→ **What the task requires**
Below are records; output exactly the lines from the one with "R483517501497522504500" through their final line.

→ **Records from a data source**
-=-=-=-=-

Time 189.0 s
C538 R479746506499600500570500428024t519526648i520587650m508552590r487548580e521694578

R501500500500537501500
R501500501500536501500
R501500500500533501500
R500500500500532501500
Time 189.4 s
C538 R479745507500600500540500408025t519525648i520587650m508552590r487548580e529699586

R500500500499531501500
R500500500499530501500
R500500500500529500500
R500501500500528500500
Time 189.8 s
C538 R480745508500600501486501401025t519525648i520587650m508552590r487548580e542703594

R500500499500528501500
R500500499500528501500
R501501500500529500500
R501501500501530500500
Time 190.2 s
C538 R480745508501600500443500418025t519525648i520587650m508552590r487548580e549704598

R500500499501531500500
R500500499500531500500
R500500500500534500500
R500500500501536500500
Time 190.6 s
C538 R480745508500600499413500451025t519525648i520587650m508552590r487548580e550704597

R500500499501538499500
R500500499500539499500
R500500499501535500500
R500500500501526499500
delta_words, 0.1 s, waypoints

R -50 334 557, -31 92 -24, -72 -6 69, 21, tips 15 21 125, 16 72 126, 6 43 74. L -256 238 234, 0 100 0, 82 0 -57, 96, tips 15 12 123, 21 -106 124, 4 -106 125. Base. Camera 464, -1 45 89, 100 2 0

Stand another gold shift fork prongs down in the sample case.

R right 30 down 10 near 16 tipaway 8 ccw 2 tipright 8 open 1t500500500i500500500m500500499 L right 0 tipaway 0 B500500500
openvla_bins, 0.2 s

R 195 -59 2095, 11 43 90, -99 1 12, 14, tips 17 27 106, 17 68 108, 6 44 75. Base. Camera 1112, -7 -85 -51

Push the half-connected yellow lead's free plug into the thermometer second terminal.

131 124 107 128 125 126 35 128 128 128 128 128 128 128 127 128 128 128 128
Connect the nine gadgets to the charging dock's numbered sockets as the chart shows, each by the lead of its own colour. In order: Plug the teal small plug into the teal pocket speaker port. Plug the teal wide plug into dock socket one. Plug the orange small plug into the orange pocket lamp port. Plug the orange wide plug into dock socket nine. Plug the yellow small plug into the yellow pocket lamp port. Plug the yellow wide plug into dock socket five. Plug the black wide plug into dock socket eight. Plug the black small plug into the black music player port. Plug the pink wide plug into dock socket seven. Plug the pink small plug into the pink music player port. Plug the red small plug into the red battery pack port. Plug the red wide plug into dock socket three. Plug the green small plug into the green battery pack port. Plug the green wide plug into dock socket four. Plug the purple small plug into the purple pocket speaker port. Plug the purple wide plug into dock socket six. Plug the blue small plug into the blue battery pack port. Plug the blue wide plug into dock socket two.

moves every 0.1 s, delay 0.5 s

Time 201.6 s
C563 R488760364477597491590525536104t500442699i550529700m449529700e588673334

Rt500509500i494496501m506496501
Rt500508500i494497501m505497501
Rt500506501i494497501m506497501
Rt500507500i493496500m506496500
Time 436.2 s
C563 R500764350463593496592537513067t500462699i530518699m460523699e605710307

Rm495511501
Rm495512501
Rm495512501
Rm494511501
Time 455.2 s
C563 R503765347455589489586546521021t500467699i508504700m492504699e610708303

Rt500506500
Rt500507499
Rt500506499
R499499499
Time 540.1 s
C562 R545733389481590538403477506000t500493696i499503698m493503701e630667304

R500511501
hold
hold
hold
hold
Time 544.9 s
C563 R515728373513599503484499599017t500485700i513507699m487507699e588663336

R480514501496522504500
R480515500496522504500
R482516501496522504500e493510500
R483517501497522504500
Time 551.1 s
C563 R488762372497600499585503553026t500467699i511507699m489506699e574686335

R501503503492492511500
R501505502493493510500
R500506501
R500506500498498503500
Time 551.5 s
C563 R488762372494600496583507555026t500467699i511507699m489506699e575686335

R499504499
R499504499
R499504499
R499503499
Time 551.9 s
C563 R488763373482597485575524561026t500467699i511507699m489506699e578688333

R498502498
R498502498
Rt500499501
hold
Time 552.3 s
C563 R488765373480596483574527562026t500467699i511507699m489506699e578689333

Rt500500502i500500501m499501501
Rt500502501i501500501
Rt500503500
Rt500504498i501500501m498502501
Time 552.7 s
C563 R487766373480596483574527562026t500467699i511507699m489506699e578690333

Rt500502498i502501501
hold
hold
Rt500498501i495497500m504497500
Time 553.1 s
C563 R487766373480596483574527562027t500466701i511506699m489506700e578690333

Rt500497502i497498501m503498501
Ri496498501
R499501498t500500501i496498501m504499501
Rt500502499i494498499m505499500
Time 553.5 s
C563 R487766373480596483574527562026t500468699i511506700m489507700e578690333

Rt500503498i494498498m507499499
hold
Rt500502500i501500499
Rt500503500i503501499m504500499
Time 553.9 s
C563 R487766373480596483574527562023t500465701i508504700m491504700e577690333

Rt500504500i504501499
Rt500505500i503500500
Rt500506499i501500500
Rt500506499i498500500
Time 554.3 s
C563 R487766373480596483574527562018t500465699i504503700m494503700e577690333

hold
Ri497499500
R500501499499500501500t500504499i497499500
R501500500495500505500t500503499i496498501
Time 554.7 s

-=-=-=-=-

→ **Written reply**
R483517501497522504500
Time 551.1 s
C563 R488762372497600499585503553026t500467699i511507699m489506699e574686335

R501503503492492511500
R501505502493493510500
R500506501
R500506500498498503500
Time 551.5 s
C563 R488762372494600496583507555026t500467699i511507699m489506699e575686335

R499504499
R499504499
R499504499
R499503499
Time 551.9 s
C563 R488763373482597485575524561026t500467699i511507699m489506699e578688333

R498502498
R498502498
Rt500499501
hold
Time 552.3 s
C563 R488765373480596483574527562026t500467699i511507699m489506699e578689333

Rt500500502i500500501m499501501
Rt500502501i501500501
Rt500503500
Rt500504498i501500501m498502501
Time 552.7 s
C563 R487766373480596483574527562026t500467699i511507699m489506699e578690333

Rt500502498i502501501
hold
hold
Rt500498501i495497500m504497500
Time 553.1 s
C563 R487766373480596483574527562027t500466701i511506699m489506700e578690333

Rt500497502i497498501m503498501
Ri496498501
R499501498t500500501i496498501m504499501
Rt500502499i494498499m505499500
Time 553.5 s
C563 R487766373480596483574527562026t500468699i511506700m489507700e578690333

Rt500503498i494498498m507499499
hold
Rt500502500i501500499
Rt500503500i503501499m504500499
Time 553.9 s
C563 R487766373480596483574527562023t500465701i508504700m491504700e577690333

Rt500504500i504501499
Rt500505500i503500500
Rt500506499i501500500
Rt500506499i498500500
Time 554.3 s
C563 R487766373480596483574527562018t500465699i504503700m494503700e577690333

hold
Ri497499500
R500501499499500501500t500504499i497499500
R501500500495500505500t500503499i496498501
Time 554.7 s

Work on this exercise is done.